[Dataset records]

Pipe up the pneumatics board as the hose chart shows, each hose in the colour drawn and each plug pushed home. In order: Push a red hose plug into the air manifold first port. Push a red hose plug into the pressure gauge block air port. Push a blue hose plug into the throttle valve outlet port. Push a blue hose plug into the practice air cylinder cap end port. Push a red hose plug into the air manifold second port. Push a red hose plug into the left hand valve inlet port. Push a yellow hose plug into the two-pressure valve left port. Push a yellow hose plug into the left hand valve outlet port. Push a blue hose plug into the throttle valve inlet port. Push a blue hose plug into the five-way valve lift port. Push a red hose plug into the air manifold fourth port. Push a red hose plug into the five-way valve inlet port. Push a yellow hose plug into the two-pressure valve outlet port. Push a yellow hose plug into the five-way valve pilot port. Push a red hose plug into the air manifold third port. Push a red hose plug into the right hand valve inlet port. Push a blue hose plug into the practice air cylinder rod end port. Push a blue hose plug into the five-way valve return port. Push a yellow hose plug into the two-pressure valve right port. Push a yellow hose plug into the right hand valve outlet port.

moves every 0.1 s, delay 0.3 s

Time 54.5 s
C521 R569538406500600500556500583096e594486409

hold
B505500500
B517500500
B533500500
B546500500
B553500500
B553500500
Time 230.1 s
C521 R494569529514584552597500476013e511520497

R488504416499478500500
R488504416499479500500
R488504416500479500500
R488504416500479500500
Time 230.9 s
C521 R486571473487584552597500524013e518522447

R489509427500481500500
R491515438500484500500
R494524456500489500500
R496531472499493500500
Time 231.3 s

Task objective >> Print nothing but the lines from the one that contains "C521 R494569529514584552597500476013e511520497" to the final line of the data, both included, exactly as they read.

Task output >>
C521 R494569529514584552597500476013e511520497

R488504416499478500500
R488504416499479500500
R488504416500479500500
R488504416500479500500
Time 230.9 s
C521 R486571473487584552597500524013e518522447

R489509427500481500500
R491515438500484500500
R494524456500489500500
R496531472499493500500
Time 231.3 s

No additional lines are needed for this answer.